Antunes e suas famílias

Por Marco Chagas. Geólogo. Doutor em Desenvolvimento Socioambiental

29 de setembro é o dia do meu aniversário! Também é o dia em que nasceu Augusto Trajano de Azevedo Antunes ou Dr. Antunes para aqueles que tiveram a oportunidade de conhecê-lo.

Passei muito tempo pesquisando sobre a vida de Antunes na procura de algum deslize que pudesse afirmar que Antunes era mais um capitalista apoiado pelos militares na exploração das riquezas desse País. Entrevistei vários personagens que passaram pela ICOMI e a única coisa que encontrei foi “admiração”.

No final do anos 40 Antunes subiu o Amapari e após dias de navegação chegou a uma serra onde só havia “rolling stones”. Poucos homens se aventurariam a desbravar uma área inóspita, em plena floresta amazônica, por mais promissor que pudesse parecer aquele extensivo amontoado de pedras negras, que mais tarde se revelou numa das maiores reservas de manganês do mundo.

É verdade que Antunes lucrou com as 50 milhões de toneladas de manganês retiradas de Serra do Navio. Mas é também verdade que Antunes era intransigente quanto a proporcionar qualidade de vida para seus funcionários. A ICOMI praticava a melhor saúde e educação da Amazônia. Quais os impactos dessa política atualmente?

“As famílias da ICOMI” sabem responder muito bem a essa questão. As oportunidades geradas pela ICOMI sobre o comando de Antunes contribuiu para a formação de uma geração de amapaenses que hoje responde pelo nome de “liberdade”.

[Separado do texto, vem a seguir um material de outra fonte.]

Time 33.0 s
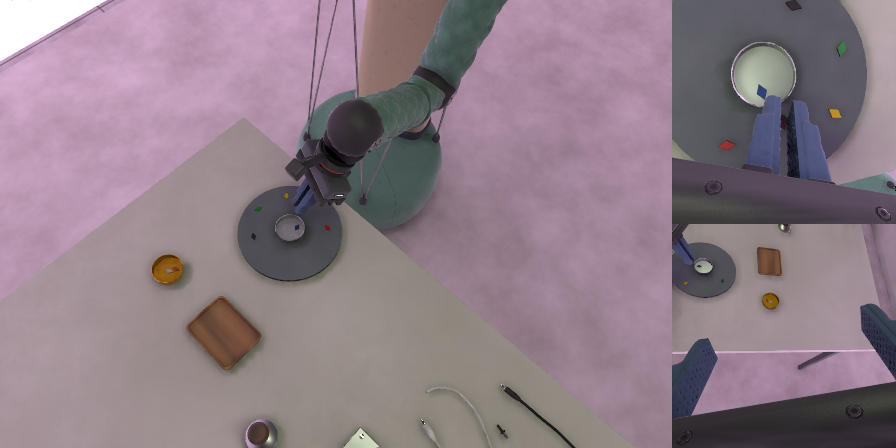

A liberdade é uma das conquistas sociais da educação. A ICOMI, além de incentivar que seus funcionários estudassem, mantinha um sistema de bolsas de estudo para os filhos de funcionários. Isso me parece próximo ao conceito que todos procuram desvendar quando investigam a sustentabilidade da mineração: a preocupação com as futuras gerações .

É uma pena que o Amapá não tenha nada da memória da ICOMI e de Antunes. Até um pequeno mostruário da mina de manganês que havia no antigo museu Ângelo Moreira da Costa Lima, atual IEPA/Fazendinha, foi perdido. Os registros documentais não estão em acervo público e os que existem são de particulares, como os acervos do Dr. Ortiz e Dr. Merce, este último no Rio de Janeiro.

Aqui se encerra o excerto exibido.